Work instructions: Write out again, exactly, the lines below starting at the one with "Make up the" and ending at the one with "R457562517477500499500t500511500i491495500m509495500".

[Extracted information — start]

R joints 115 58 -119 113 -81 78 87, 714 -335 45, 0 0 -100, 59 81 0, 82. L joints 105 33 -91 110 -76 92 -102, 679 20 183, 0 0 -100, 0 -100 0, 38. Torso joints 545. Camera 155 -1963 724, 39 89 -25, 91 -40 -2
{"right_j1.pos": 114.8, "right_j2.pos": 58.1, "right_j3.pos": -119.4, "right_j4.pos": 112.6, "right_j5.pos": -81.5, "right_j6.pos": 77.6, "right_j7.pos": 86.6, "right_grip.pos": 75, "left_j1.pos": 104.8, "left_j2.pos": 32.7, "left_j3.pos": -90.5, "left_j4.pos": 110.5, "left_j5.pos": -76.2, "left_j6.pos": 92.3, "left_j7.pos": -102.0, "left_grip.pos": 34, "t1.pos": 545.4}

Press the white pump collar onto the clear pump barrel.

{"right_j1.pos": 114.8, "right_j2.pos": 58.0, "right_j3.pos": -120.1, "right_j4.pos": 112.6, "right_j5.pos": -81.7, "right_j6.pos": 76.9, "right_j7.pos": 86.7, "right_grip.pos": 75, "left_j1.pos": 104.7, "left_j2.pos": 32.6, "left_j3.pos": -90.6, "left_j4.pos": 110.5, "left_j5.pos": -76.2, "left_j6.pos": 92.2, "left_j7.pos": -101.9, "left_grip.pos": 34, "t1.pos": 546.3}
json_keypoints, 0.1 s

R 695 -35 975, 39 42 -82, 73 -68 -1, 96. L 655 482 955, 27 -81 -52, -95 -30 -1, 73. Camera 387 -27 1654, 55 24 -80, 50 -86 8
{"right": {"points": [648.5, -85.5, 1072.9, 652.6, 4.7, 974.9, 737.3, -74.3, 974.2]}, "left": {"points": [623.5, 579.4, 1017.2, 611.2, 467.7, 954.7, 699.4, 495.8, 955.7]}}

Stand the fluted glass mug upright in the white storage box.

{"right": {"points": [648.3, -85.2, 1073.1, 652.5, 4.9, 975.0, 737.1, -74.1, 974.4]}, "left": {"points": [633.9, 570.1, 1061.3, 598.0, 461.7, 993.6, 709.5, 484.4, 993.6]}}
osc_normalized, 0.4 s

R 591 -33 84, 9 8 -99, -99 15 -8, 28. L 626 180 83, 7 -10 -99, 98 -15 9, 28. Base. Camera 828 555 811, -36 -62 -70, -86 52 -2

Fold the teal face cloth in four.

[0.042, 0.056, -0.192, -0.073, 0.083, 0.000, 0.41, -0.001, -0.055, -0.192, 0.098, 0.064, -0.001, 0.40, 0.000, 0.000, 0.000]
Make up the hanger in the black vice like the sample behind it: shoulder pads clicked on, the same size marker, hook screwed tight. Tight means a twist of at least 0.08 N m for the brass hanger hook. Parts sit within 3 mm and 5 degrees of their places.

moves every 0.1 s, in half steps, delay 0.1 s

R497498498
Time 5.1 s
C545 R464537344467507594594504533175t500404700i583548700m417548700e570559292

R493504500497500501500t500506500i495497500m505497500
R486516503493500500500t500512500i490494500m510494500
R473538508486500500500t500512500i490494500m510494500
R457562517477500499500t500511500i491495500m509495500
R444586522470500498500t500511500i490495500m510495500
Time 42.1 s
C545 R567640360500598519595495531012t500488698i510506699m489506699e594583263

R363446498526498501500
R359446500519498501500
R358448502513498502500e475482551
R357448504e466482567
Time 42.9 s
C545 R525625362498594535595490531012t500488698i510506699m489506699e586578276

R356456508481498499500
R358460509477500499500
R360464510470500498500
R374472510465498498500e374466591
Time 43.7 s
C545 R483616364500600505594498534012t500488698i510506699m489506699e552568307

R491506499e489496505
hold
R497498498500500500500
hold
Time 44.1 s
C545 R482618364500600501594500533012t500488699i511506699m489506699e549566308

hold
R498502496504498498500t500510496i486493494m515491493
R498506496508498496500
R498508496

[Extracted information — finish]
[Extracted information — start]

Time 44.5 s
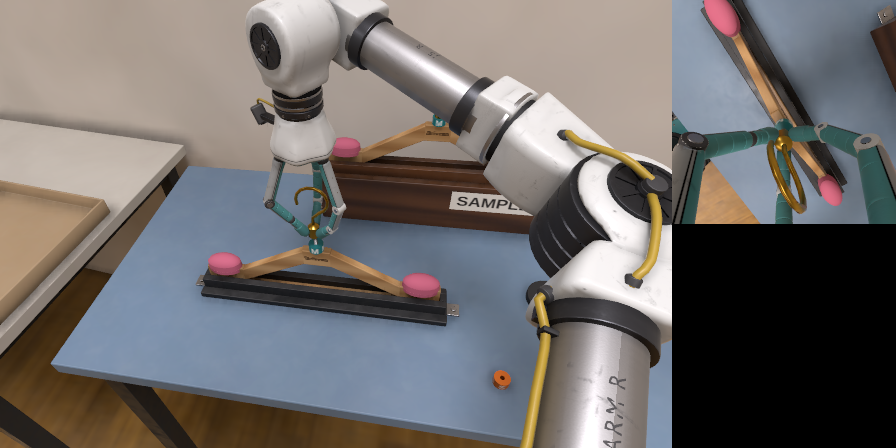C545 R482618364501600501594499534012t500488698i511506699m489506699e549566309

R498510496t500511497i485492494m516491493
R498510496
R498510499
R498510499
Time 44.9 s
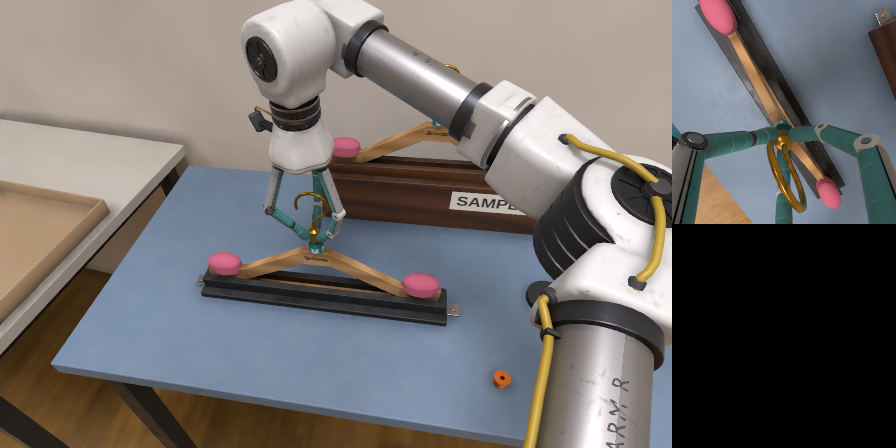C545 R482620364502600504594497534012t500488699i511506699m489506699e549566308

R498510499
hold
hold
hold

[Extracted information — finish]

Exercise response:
Make up the hanger in the black vice like the sample behind it: shoulder pads clicked on, the same size marker, hook screwed tight. Tight means a twist of at least 0.08 N m for the brass hanger hook. Parts sit within 3 mm and 5 degrees of their places.

moves every 0.1 s, in half steps, delay 0.1 s

R497498498
Time 5.1 s
C545 R464537344467507594594504533175t500404700i583548700m417548700e570559292

R493504500497500501500t500506500i495497500m505497500
R486516503493500500500t500512500i490494500m510494500
R473538508486500500500t500512500i490494500m510494500
R457562517477500499500t500511500i491495500m509495500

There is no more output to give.